AP Photo/David Zalubowski

Question: In a true crisis, what do we want our EMS services to do?

Answer: Respond as best they can and get the patient to the most appropriate place of care.

In an unprecedented crisis – like the current COVID-19 pandemic – EMS cannot afford to be hamstrung by regulations that govern “peacetime” operations, such as the makeup of the crew, having a driving certificate that qualifies you to negotiate road cones or the artificial boundary line that defines one service jurisdiction over another.

This “Let’s get the job done” approach was adopted by the Minnesota EMS Regulatory Board (EMSRB). On March 13 the board released a memo based on Statute 144E.266 suspending Emergency Ambulance Services for a minimum of five days but with a possible extension of up to 30 days that could be authorized by the State’s Executive Council.

Keep EMS staffed and operating

The order states that “during this declared emergency, normal operations should be maintained when possible.” However, operations may be modified, as outlined below, when necessary.”

Breaking the statute down, it simply entrusts an EMS agency to do whatever is necessary to provide service during a national emergency.

Services are authorized to provide the highest available trained staff even if this means a responding crew member has no certification (but is acting under the supervision of another). Related to this, the minimum requirements for interhospital transfer are also lifted. This could mean that an ambulance crew comprises a certified attendant and a basic driver. In terms of the driver, the additional removal of the EVOC qualification means that a “civilian” driver can also operate the vehicle if necessary. The ambulance could also conceivably be staffed by a single person if it keeps the service available.

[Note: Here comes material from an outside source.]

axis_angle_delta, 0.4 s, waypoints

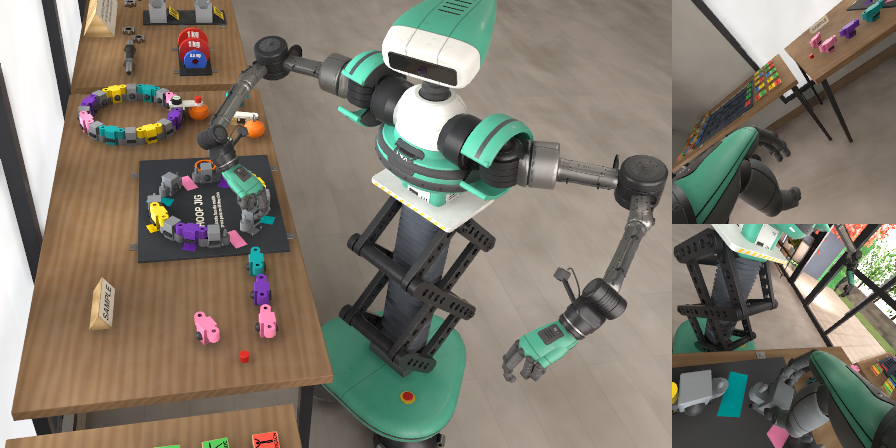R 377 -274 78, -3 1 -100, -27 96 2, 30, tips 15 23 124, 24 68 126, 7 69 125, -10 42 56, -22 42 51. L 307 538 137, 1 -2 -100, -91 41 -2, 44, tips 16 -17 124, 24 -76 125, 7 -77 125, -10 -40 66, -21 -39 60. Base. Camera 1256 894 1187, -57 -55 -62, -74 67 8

Service designation and locality

The statute also allows services that cannot physically provide a 24-hour service to temporarily close, presumably to allow for crew rest and recuperation. Additionally, the designation of the ambulance provider of ALS or BLS is removed and all are simply “ambulances” and can all be sent to any and every call for service. The statute’s removal of Primary Service Areas means that the emergency ambulance response isn’t constrained to its own and original jurisdiction.

Stock and equipment

Ambulance stock and equipment are also covered. The state list of mandated equipment is suspended, as are the regulations governing the maintenance, sanitation, storage and testing of equipment, supplies and drug requirements. Minnesota also allows for the use of expired items, although they defer to the CDC for the definitive list.

Prehospital care data

The requirements for prehospital care data are waived, and I assume this to be CARES and NEMSIS state data requirements, but organizations are (and should) maintain basic data to understand the volumes and conditions to preserve their activity for the future.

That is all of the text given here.